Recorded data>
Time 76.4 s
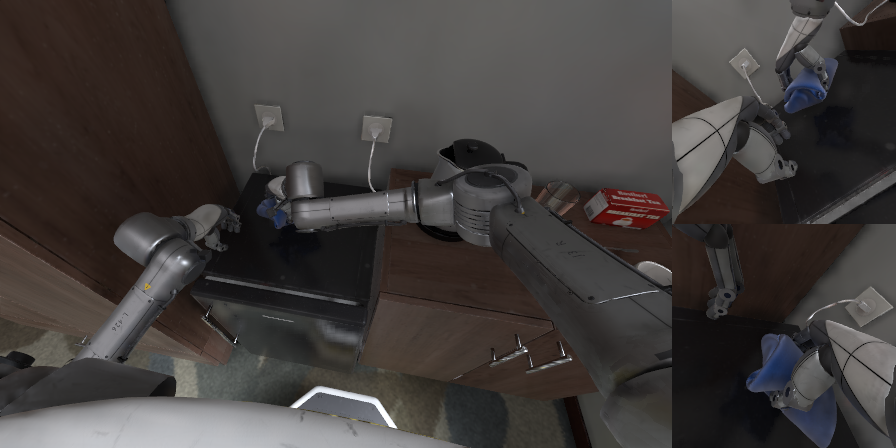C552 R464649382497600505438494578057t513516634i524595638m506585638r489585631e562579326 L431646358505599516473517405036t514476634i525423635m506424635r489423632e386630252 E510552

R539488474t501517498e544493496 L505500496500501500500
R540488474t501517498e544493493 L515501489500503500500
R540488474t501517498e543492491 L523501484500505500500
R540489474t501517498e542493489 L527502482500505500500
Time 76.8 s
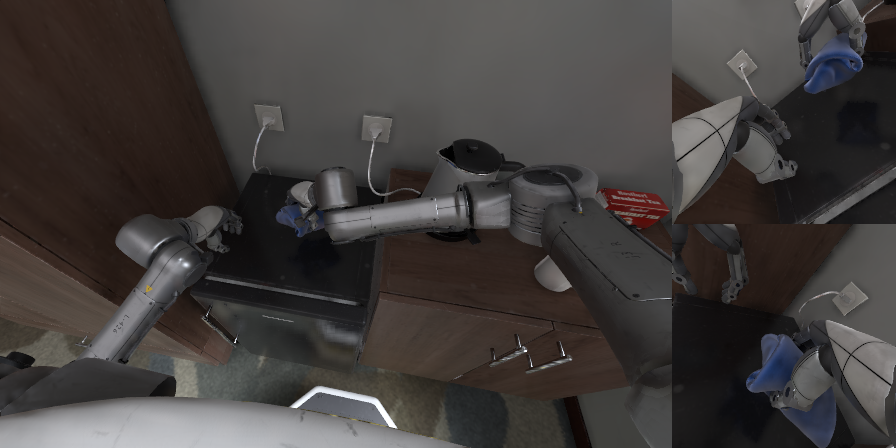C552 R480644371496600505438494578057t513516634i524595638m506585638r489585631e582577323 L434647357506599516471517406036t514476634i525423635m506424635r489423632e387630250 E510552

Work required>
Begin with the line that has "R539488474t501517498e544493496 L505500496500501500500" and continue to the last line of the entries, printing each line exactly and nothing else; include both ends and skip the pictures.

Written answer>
R539488474t501517498e544493496 L505500496500501500500
R540488474t501517498e544493493 L515501489500503500500
R540488474t501517498e543492491 L523501484500505500500
R540489474t501517498e542493489 L527502482500505500500
Time 76.8 s
C552 R480644371496600505438494578057t513516634i524595638m506585638r489585631e582577323 L434647357506599516471517406036t514476634i525423635m506424635r489423632e387630250 E510552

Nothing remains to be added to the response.